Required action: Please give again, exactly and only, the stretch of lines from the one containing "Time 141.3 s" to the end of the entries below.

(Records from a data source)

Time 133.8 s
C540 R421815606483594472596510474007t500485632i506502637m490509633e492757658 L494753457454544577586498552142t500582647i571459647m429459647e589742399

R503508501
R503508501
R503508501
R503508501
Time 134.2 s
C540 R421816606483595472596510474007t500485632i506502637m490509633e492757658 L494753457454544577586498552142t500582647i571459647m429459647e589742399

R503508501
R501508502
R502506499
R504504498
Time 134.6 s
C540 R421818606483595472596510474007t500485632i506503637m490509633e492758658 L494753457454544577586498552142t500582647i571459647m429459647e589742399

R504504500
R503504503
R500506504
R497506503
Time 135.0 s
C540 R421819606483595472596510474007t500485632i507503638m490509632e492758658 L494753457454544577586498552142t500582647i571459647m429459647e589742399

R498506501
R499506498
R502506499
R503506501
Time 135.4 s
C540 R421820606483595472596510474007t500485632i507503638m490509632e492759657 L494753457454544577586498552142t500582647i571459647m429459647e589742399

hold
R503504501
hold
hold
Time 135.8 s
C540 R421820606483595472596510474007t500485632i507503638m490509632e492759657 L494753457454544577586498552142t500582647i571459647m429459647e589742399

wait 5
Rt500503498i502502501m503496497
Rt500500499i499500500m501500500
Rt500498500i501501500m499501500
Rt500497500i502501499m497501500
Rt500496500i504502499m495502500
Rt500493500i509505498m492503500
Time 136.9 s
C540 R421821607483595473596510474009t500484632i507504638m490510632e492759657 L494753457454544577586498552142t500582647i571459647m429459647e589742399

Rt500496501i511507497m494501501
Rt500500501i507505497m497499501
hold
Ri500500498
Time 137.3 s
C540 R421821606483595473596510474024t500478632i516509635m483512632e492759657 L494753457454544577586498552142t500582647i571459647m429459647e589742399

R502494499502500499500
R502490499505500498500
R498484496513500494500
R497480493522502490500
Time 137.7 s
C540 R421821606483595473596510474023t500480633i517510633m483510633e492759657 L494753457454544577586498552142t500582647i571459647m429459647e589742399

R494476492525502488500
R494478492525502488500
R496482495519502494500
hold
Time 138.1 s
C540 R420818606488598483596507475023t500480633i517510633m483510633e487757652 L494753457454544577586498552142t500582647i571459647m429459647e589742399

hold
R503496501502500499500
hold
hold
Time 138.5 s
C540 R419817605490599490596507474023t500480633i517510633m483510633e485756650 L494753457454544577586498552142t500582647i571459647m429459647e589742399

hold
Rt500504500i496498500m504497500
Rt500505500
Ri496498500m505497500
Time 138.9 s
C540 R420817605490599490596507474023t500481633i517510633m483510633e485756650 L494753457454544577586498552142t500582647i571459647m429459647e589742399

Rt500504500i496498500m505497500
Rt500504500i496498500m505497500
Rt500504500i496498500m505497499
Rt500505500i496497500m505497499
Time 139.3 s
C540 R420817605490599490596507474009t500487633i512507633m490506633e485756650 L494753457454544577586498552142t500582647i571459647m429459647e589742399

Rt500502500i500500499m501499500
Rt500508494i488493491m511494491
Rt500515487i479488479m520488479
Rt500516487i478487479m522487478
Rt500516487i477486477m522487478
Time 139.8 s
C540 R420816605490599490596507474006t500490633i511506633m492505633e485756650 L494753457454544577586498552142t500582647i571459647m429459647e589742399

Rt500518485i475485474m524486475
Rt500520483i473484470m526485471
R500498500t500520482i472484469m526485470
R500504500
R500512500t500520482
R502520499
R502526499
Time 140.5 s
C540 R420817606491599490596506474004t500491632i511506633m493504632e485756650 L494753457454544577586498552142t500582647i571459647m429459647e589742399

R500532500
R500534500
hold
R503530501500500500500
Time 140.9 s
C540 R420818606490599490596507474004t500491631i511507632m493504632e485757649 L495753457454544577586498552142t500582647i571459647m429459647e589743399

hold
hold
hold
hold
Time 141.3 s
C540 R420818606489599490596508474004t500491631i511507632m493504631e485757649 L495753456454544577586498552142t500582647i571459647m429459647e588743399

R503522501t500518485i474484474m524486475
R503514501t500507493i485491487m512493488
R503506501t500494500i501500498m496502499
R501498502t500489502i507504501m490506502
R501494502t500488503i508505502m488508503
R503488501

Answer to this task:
Time 141.3 s
C540 R420818606489599490596508474004t500491631i511507632m493504631e485757649 L495753456454544577586498552142t500582647i571459647m429459647e588743399

R503522501t500518485i474484474m524486475
R503514501t500507493i485491487m512493488
R503506501t500494500i501500498m496502499
R501498502t500489502i507504501m490506502
R501494502t500488503i508505502m488508503
R503488501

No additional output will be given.